In August 2017, L'Oréal dismissed Munroe Bergdorf, a mixed-race transgender model, after she responded to the Unite the Right rally in Charlottesville, Virginia, by stating in a Facebook post: "Honestly I don't have the energy to talk about the racial violence of white people any more. Yes ALL white people"; the post was also quoted as saying that "[white people's] existence, privilege and success as a race is built on the backs, blood and death of people of colour", "racism isn't learned, it's inherited and ... passed down through privilege" and that "white people" ought to "begin to admit that their race is the most violent and oppressive force of nature on Earth". Shortly after terminating Bergdorf, L'Oréal released a statement claiming its commitment to "[support] diversity and tolerance towards all people irrespective of their race, background, gender and religion" and had terminated its partnership with Bergdorf because her comments were "at odds with those values".

=== Amber Heard ===
In 2018, L'Oréal Paris hired Amber Heard as a Global Ambassador, also giving a special tribute to her. In 2020, after a tape leaked of Heard admitting to having hit her ex-husband Johnny Depp in retaliation to his abuse, several petitions were filed requesting L'Oreal to fire her. As of June 2021, L'Oreal continued to include Heard among a team of "ambassadors" that also includes Kate Winslet, Jane Fonda, Elle Fanning, and French singer-songwriter Yseult. Heard was being sued in a defamation trial by Depp in which he accused her of defamation for identifying herself as a victim of domestic abuse (without naming Depp).

=== Child labour ===
In May 2024, a BBC World Service documentary titled "Perfume's Dark Secret" uncovered widespread child labor in Egypt's jasmine fields, an essential source for fragrances used by major beauty brands, including L'Oréal. The investigation exposed that children, some as young as five years old, were engaged in the physically demanding task of picking jasmine flowers. These children worked under grueling conditions, often beginning their shifts at 3 a.m. and working in high temperatures. The documentary highlighted the poverty these children faced, with some earning as little as $1 per day, far below a living wage.
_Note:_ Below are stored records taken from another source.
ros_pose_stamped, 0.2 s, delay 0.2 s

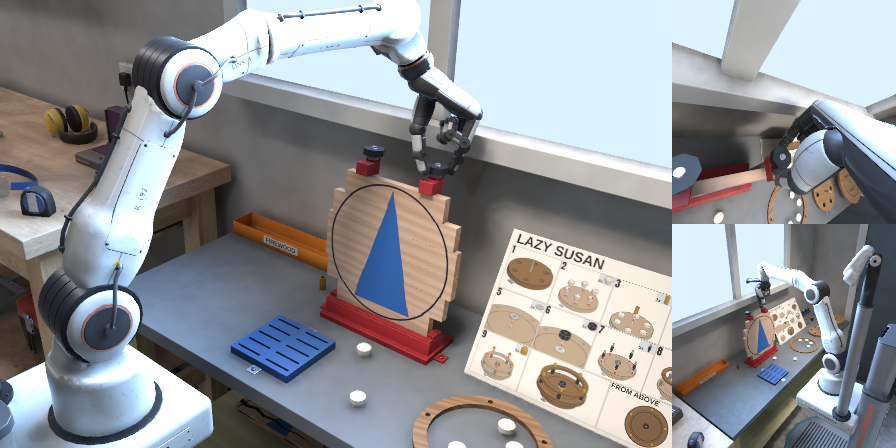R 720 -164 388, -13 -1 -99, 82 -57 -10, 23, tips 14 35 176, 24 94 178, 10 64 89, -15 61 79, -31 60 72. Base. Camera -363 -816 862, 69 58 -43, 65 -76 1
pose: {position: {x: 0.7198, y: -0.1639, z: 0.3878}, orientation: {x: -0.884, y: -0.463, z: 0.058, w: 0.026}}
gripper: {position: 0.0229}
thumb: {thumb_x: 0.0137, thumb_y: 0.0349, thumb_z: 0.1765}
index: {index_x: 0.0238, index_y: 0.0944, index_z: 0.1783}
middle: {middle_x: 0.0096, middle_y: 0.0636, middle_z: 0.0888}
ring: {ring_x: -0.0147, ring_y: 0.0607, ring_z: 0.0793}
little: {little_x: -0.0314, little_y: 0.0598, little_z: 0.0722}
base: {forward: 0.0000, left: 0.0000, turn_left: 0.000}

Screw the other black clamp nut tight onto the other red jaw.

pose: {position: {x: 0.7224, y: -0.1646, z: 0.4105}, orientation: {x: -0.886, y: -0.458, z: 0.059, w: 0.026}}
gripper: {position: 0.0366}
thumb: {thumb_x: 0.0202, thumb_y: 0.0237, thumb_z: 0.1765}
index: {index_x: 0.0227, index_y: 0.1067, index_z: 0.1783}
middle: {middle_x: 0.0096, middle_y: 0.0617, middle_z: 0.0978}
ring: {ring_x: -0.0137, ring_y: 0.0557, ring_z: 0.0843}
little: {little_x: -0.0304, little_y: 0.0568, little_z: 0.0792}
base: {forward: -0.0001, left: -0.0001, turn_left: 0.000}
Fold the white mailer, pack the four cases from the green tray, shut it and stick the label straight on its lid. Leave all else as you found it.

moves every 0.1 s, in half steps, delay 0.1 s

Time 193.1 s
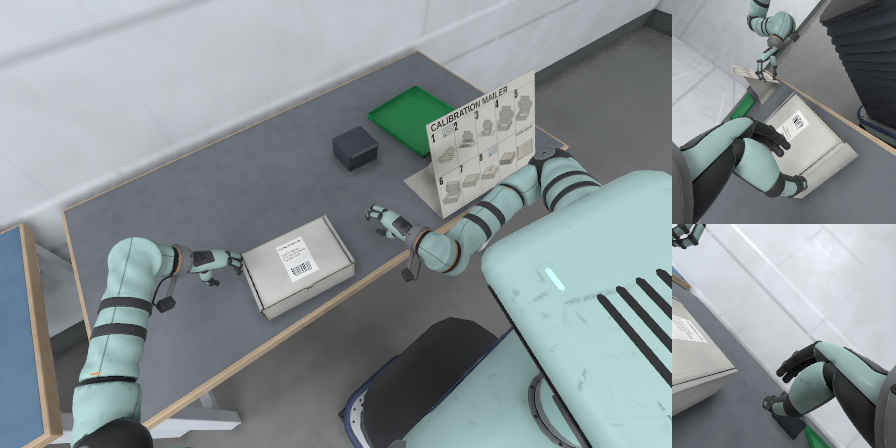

The BBC's findings sparked global concern over labor practices in the perfume industry, particularly regarding the exploitation of children in rural areas of Egypt. The country's jasmine flowers are a key ingredient in high-end perfumes produced by companies like L'Oréal, leading to questions about the ethical sourcing of raw materials in the beauty and fragrance sector. Despite claims by L'Oréal and other luxury brands of strict monitoring systems, the documentary suggested that these children had been overlooked by current auditing processes and that insufficient measures were in place to protect workers from exploitation.

===nkd lawsuit===
L'Oréal has been in a three-year trademark dispute with a small British hair-removal aftercare company called nkd on the grounds that its name might cause "customer confusion" with the L'Oréal "Naked" line of eyeshadow palettes and other make-up products. The nkd name was created in 2009, one year before the launch of the "Naked" line in the UK. According to Rebecca Dowdeswell, the owner of nkd, "The two brand names are spelt and pronounced differently, so I’ve always been pronounced 'n-k-d', they’ve always been 'naked'." Dowdeswell's trademark for nkd expired in 2019, but because of the COVID-19 pandemic she forgot to renew it until 2022, a failure for which she readily admits responsibility. To date nkd has spent over £30,000 on legal fees and has had to shut down one of its two salons in its struggle with the £170 billion company.